Magnetic abrasive machining disclosed in U.S. Pat. No. 4,211,041 has the disadvantages of a weak magnetic field and gradient between poles, due to the fact that poles of two electromagnet systems are not connected by yoke, but instead are connected by direct and feedback electrical connection. Also, when the pole of the rotor is located in a gap between the poles of the conductor. The machining is not performed at all. Between this extreme conditions, the workpieces are machined only partially. Finally, the electric circuitry is connected with changing of polarity of the rotor electromagnetic poles so that each counter opposed pair of inductors and rotor poles will have a different polarity which is very complicated.
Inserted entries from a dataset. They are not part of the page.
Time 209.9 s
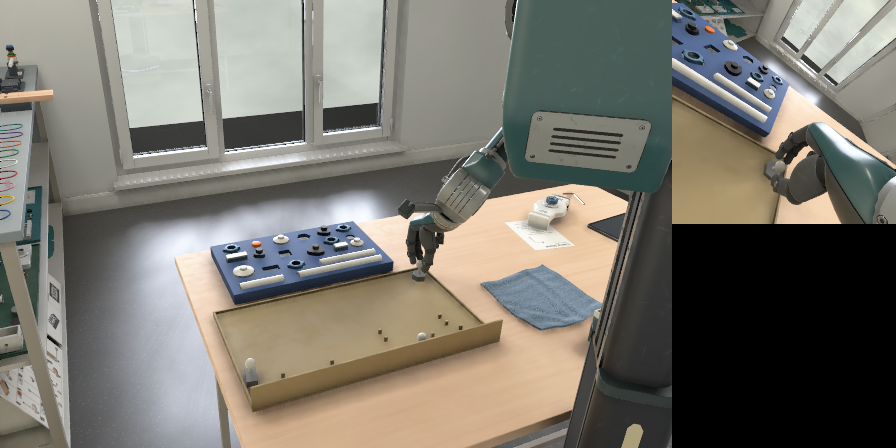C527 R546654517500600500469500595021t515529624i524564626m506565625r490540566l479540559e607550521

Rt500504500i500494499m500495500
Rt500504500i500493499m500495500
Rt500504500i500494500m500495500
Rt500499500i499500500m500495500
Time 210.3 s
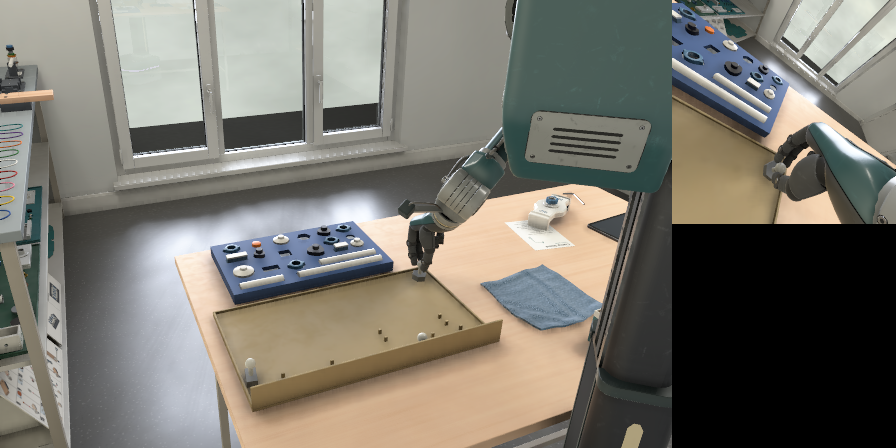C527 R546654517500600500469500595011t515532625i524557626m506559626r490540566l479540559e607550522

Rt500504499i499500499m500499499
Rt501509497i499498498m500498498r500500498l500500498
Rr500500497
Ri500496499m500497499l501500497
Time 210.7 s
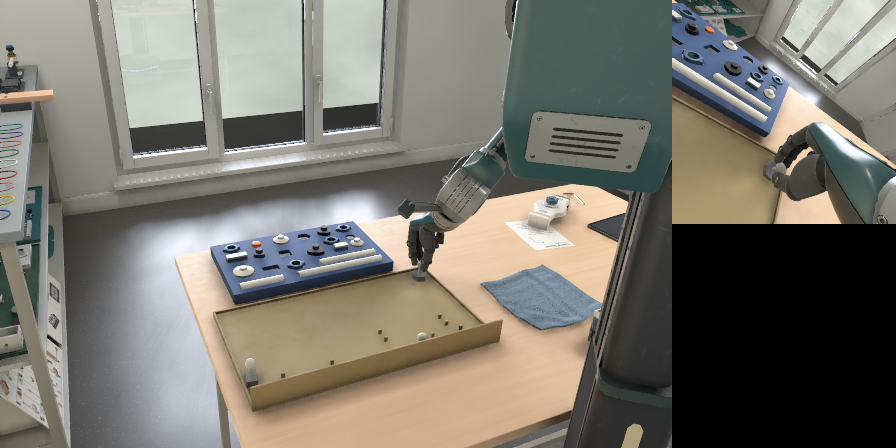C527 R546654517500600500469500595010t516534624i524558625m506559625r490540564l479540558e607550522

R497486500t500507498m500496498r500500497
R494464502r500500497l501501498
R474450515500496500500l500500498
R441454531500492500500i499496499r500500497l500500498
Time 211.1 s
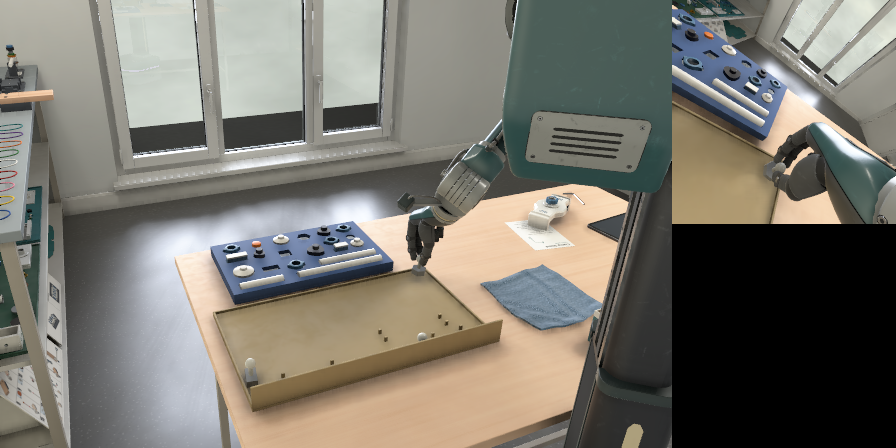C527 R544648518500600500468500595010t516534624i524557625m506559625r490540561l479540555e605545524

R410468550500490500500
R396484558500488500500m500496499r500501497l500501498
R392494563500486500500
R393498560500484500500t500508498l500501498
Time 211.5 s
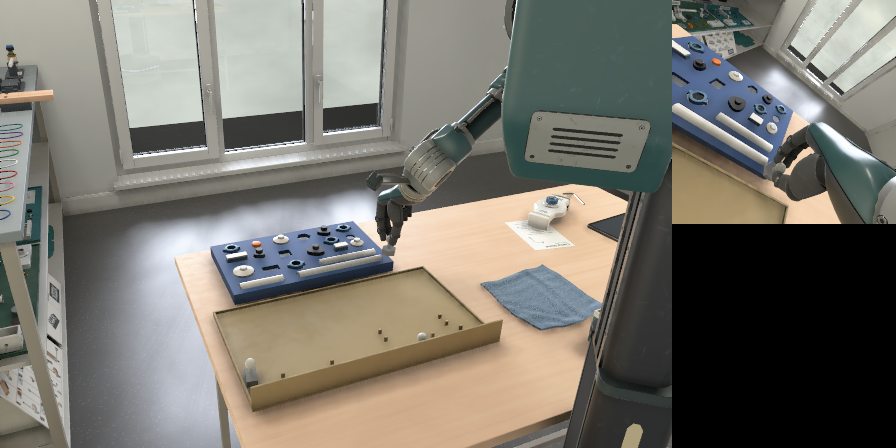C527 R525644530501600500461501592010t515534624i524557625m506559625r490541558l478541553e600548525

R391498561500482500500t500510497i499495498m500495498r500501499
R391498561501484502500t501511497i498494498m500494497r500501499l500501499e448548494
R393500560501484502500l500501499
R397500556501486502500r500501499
The existing chemical-mechanical polishing has its own disadvantages. In particular, the wafer is hard to clean, it has a relatively high cost, it is of limited productivity, and single-pass system and end-point detection are unavailable. In this process, a polishing pad, slurry and special wafer clamping technique are utilized. Silicon wafer requires polishing in several stages, in particular initially the wafer surface has to be polished for removing surface defects, then oxide surface after each lithography step has to be removed and than action process must be formed to achieve planarization. The polishing fluid is an alkaline solution which contains chemical reactive particles with a size of approximately 100 nm. The material removal rate in this process involves chemical and mechanical process. A rise of temperature significantly increases the material removal rate. A significant part of the relatively high cost of this treatment is the cost of reactive particles with the size of 100 nm.